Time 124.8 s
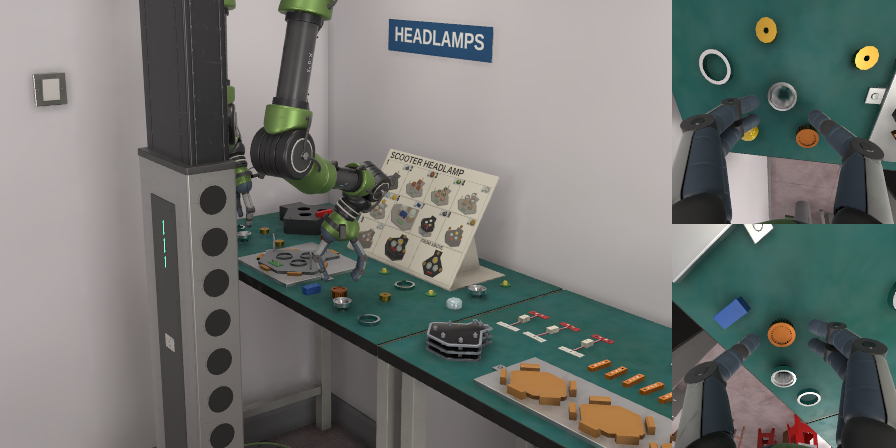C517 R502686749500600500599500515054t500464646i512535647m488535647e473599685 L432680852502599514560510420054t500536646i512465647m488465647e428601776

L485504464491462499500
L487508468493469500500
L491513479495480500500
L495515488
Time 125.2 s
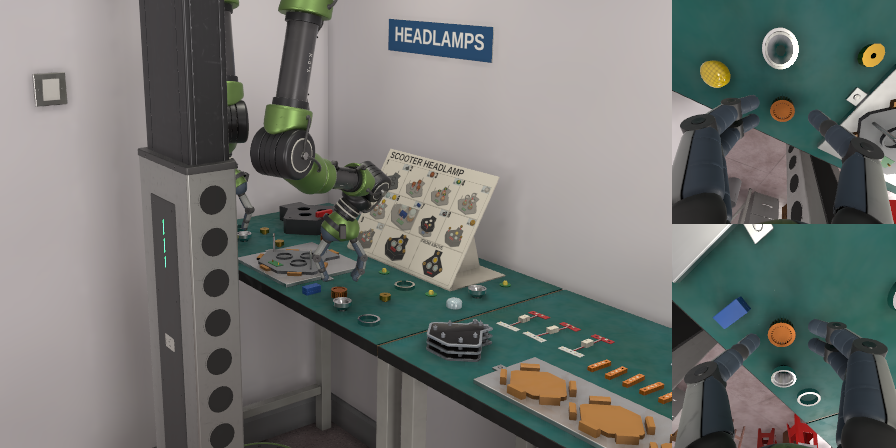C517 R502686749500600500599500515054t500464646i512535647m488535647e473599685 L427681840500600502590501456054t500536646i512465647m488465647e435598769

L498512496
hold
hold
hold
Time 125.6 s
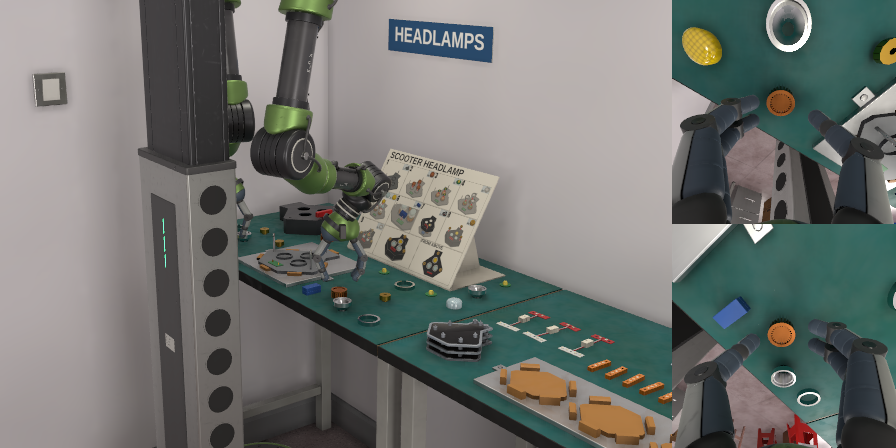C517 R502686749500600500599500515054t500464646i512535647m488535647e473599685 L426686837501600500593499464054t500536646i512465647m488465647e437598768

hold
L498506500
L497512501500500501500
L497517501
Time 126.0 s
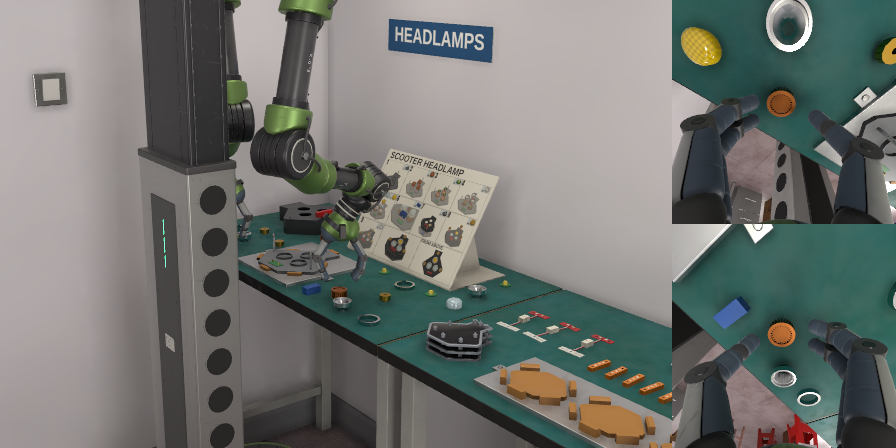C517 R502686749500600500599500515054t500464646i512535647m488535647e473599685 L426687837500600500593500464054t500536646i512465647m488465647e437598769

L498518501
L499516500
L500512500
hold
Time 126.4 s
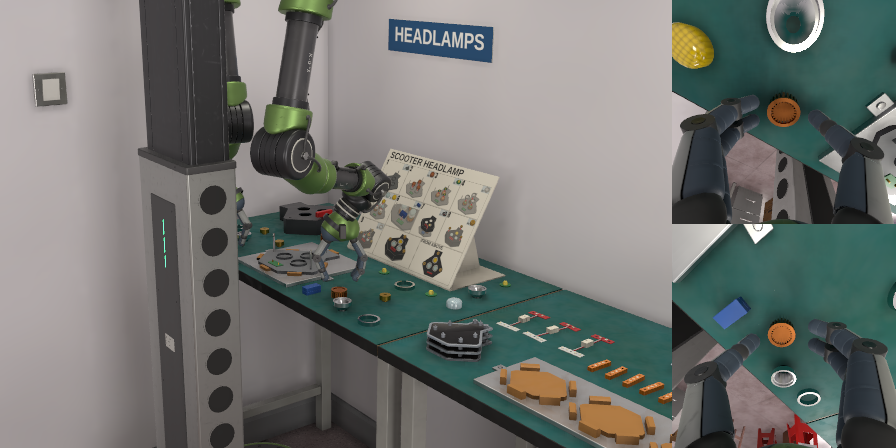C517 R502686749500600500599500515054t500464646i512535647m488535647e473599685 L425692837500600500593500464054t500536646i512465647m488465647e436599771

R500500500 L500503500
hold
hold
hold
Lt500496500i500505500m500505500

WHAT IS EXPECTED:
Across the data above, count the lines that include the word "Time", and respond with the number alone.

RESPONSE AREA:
5